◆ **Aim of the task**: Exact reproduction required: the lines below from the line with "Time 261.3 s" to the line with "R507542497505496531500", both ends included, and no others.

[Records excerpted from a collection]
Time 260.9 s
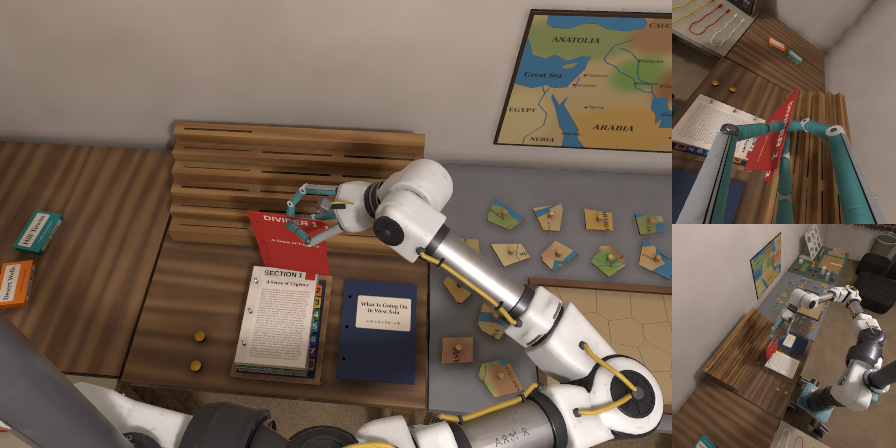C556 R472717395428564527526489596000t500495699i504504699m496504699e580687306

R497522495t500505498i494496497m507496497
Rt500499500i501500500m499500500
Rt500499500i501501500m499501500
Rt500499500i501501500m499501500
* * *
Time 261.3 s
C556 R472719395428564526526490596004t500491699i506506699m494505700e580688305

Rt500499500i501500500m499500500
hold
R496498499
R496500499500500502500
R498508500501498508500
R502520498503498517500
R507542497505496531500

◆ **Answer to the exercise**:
Time 261.3 s
C556 R472719395428564526526490596004t500491699i506506699m494505700e580688305

Rt500499500i501500500m499500500
hold
R496498499
R496500499500500502500
R498508500501498508500
R502520498503498517500
R507542497505496531500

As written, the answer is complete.